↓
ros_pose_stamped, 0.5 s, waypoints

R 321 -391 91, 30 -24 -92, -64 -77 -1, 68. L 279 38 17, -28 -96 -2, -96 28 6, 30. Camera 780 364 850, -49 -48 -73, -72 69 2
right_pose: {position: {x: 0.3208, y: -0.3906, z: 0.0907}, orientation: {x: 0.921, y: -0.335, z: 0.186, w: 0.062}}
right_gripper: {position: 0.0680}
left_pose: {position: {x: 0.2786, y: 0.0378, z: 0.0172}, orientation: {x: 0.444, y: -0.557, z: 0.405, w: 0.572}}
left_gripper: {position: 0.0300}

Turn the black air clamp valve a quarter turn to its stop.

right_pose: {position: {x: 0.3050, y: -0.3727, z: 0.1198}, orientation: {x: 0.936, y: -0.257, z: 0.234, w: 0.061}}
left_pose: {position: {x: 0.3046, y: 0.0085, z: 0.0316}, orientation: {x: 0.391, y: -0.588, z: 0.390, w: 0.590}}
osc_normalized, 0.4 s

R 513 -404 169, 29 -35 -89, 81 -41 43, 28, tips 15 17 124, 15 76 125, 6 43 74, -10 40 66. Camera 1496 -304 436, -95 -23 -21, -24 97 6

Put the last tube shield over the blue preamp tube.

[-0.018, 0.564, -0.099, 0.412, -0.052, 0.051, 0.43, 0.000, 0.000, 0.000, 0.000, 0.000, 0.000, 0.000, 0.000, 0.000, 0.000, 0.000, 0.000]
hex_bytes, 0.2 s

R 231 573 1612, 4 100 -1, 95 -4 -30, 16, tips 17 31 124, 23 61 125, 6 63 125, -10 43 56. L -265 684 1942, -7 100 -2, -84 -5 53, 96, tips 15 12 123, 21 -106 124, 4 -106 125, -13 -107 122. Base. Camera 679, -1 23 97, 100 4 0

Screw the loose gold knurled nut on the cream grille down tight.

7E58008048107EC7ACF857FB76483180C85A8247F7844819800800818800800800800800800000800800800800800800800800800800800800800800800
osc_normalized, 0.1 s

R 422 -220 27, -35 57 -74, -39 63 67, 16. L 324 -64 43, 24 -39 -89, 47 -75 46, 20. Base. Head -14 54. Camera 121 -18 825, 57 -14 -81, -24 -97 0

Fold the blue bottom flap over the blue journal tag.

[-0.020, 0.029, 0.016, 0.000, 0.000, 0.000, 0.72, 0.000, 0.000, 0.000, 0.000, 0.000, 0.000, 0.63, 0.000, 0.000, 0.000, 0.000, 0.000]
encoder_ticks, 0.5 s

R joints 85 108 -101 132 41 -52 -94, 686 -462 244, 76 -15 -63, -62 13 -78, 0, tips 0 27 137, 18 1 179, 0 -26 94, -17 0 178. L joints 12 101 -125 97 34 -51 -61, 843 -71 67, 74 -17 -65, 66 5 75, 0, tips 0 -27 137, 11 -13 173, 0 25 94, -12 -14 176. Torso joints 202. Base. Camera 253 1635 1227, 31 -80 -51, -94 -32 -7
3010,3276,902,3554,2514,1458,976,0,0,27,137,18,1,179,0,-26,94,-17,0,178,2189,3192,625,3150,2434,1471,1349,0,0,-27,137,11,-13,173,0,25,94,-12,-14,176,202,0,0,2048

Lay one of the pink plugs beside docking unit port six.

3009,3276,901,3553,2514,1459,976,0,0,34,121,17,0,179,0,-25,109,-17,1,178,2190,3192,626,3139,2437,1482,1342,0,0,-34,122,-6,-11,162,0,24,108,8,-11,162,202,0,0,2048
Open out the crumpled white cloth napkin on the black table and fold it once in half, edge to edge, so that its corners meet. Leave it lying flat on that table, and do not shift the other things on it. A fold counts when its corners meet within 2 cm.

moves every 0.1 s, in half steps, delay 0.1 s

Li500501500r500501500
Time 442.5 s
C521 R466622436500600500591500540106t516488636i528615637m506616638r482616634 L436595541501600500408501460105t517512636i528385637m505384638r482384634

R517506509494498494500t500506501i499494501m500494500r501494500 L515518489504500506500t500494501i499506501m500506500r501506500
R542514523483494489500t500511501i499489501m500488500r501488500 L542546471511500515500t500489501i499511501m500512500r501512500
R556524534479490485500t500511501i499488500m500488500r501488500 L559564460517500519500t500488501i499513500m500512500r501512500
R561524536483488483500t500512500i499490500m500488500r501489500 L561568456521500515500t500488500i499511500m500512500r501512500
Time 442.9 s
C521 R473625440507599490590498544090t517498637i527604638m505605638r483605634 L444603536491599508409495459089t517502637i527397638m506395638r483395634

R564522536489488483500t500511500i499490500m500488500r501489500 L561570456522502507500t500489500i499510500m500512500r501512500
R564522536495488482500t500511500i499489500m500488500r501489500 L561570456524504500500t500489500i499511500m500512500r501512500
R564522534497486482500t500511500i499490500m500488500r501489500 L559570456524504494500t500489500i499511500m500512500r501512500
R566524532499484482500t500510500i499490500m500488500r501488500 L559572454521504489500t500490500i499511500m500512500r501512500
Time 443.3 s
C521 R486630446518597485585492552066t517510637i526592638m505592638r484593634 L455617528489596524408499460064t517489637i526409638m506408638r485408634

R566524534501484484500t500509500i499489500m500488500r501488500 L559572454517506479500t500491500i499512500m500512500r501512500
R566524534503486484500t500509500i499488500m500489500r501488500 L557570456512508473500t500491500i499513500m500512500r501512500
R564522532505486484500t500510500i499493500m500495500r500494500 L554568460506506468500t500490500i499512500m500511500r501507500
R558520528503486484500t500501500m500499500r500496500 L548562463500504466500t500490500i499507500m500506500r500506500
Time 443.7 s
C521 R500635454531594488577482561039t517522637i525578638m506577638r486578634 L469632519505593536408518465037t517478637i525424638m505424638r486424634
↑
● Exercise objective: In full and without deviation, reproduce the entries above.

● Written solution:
ros_pose_stamped, 0.5 s, waypoints

R 321 -391 91, 30 -24 -92, -64 -77 -1, 68. L 279 38 17, -28 -96 -2, -96 28 6, 30. Camera 780 364 850, -49 -48 -73, -72 69 2
right_pose: {position: {x: 0.3208, y: -0.3906, z: 0.0907}, orientation: {x: 0.921, y: -0.335, z: 0.186, w: 0.062}}
right_gripper: {position: 0.0680}
left_pose: {position: {x: 0.2786, y: 0.0378, z: 0.0172}, orientation: {x: 0.444, y: -0.557, z: 0.405, w: 0.572}}
left_gripper: {position: 0.0300}

Turn the black air clamp valve a quarter turn to its stop.

right_pose: {position: {x: 0.3050, y: -0.3727, z: 0.1198}, orientation: {x: 0.936, y: -0.257, z: 0.234, w: 0.061}}
left_pose: {position: {x: 0.3046, y: 0.0085, z: 0.0316}, orientation: {x: 0.391, y: -0.588, z: 0.390, w: 0.590}}
osc_normalized, 0.4 s

R 513 -404 169, 29 -35 -89, 81 -41 43, 28, tips 15 17 124, 15 76 125, 6 43 74, -10 40 66. Camera 1496 -304 436, -95 -23 -21, -24 97 6

Put the last tube shield over the blue preamp tube.

[-0.018, 0.564, -0.099, 0.412, -0.052, 0.051, 0.43, 0.000, 0.000, 0.000, 0.000, 0.000, 0.000, 0.000, 0.000, 0.000, 0.000, 0.000, 0.000]
hex_bytes, 0.2 s

R 231 573 1612, 4 100 -1, 95 -4 -30, 16, tips 17 31 124, 23 61 125, 6 63 125, -10 43 56. L -265 684 1942, -7 100 -2, -84 -5 53, 96, tips 15 12 123, 21 -106 124, 4 -106 125, -13 -107 122. Base. Camera 679, -1 23 97, 100 4 0

Screw the loose gold knurled nut on the cream grille down tight.

7E58008048107EC7ACF857FB76483180C85A8247F7844819800800818800800800800800800000800800800800800800800800800800800800800800800
osc_normalized, 0.1 s

R 422 -220 27, -35 57 -74, -39 63 67, 16. L 324 -64 43, 24 -39 -89, 47 -75 46, 20. Base. Head -14 54. Camera 121 -18 825, 57 -14 -81, -24 -97 0

Fold the blue bottom flap over the blue journal tag.

[-0.020, 0.029, 0.016, 0.000, 0.000, 0.000, 0.72, 0.000, 0.000, 0.000, 0.000, 0.000, 0.000, 0.63, 0.000, 0.000, 0.000, 0.000, 0.000]
encoder_ticks, 0.5 s

R joints 85 108 -101 132 41 -52 -94, 686 -462 244, 76 -15 -63, -62 13 -78, 0, tips 0 27 137, 18 1 179, 0 -26 94, -17 0 178. L joints 12 101 -125 97 34 -51 -61, 843 -71 67, 74 -17 -65, 66 5 75, 0, tips 0 -27 137, 11 -13 173, 0 25 94, -12 -14 176. Torso joints 202. Base. Camera 253 1635 1227, 31 -80 -51, -94 -32 -7
3010,3276,902,3554,2514,1458,976,0,0,27,137,18,1,179,0,-26,94,-17,0,178,2189,3192,625,3150,2434,1471,1349,0,0,-27,137,11,-13,173,0,25,94,-12,-14,176,202,0,0,2048

Lay one of the pink plugs beside docking unit port six.

3009,3276,901,3553,2514,1459,976,0,0,34,121,17,0,179,0,-25,109,-17,1,178,2190,3192,626,3139,2437,1482,1342,0,0,-34,122,-6,-11,162,0,24,108,8,-11,162,202,0,0,2048
Open out the crumpled white cloth napkin on the black table and fold it once in half, edge to edge, so that its corners meet. Leave it lying flat on that table, and do not shift the other things on it. A fold counts when its corners meet within 2 cm.

moves every 0.1 s, in half steps, delay 0.1 s

Li500501500r500501500
Time 442.5 s
C521 R466622436500600500591500540106t516488636i528615637m506616638r482616634 L436595541501600500408501460105t517512636i528385637m505384638r482384634

R517506509494498494500t500506501i499494501m500494500r501494500 L515518489504500506500t500494501i499506501m500506500r501506500
R542514523483494489500t500511501i499489501m500488500r501488500 L542546471511500515500t500489501i499511501m500512500r501512500
R556524534479490485500t500511501i499488500m500488500r501488500 L559564460517500519500t500488501i499513500m500512500r501512500
R561524536483488483500t500512500i499490500m500488500r501489500 L561568456521500515500t500488500i499511500m500512500r501512500
Time 442.9 s
C521 R473625440507599490590498544090t517498637i527604638m505605638r483605634 L444603536491599508409495459089t517502637i527397638m506395638r483395634

R564522536489488483500t500511500i499490500m500488500r501489500 L561570456522502507500t500489500i499510500m500512500r501512500
R564522536495488482500t500511500i499489500m500488500r501489500 L561570456524504500500t500489500i499511500m500512500r501512500
R564522534497486482500t500511500i499490500m500488500r501489500 L559570456524504494500t500489500i499511500m500512500r501512500
R566524532499484482500t500510500i499490500m500488500r501488500 L559572454521504489500t500490500i499511500m500512500r501512500
Time 443.3 s
C521 R486630446518597485585492552066t517510637i526592638m505592638r484593634 L455617528489596524408499460064t517489637i526409638m506408638r485408634

R566524534501484484500t500509500i499489500m500488500r501488500 L559572454517506479500t500491500i499512500m500512500r501512500
R566524534503486484500t500509500i499488500m500489500r501488500 L557570456512508473500t500491500i499513500m500512500r501512500
R564522532505486484500t500510500i499493500m500495500r500494500 L554568460506506468500t500490500i499512500m500511500r501507500
R558520528503486484500t500501500m500499500r500496500 L548562463500504466500t500490500i499507500m500506500r500506500
Time 443.7 s
C521 R500635454531594488577482561039t517522637i525578638m506577638r486578634 L469632519505593536408518465037t517478637i525424638m505424638r486424634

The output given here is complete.